The FDIC declined to comment on the pending legislation.
The proposal comes as some bankers and regulators have tried to calm customers about the safety of their deposits during the pandemic crisis. Some banking trade associations, including the ICBA, have urged their members to remind customers that the FDIC guarantees deposits up to $250,000.
The FDIC itself has been increasingly vocal about the strength of its insurance. “Your money is safe at the banks,” FDIC Chair Jelena McWilliams said in a video address on Tuesday. “The last thing you should be doing is pulling your money out of the banks now, thinking that it's going to be safe for someplace else.”
According to FDIC data, the DGP at its height guaranteed about $346 billion in outstanding debt. By the end of 2012, when the program expired, the FDIC had paid out about $153 million in covered losses.
Bert Ely, a principal of Ely & Co., suggested that authorizing use of the program now may not be necessary since banks are in better condition than they were in 2008.
"This feels a bit like overkill compared to 2008," Ely said. "That was a financial crisis that originated in the financial system. But it's likely this is being put in place to be anticipatory. Everyone wants depositors to be as calm as possible."
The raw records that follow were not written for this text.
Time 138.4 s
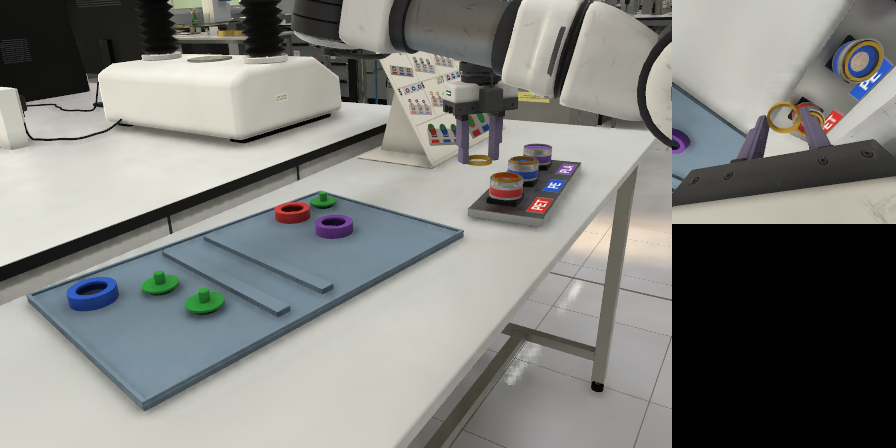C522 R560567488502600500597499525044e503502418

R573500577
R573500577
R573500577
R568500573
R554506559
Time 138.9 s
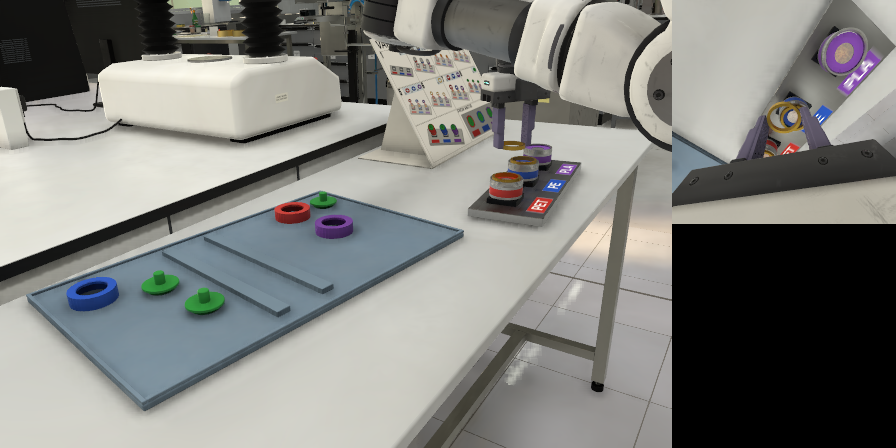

But Petrou said the TAGP "will certainly help to prevent — and this is why they did it in 2008 — runs on the bank.” However, such runs "are a lot less likely now, because banks are a great deal safer," she added. "I think the markets and depositors don’t have the kinds of questions about banks they did in 2008, when the whole epicenter of the crisis was banks. Now, it’s outside banks, and I think that’s pretty well understood.”
Ely warned that authorizing a deposit guarantee now could causee the public to perceive the banking sector as being in more trouble than it actually is.
"It's legitimate to worry about the unintended consequence that this will make some people more concerned about the banks than they'd otherwise be," he said.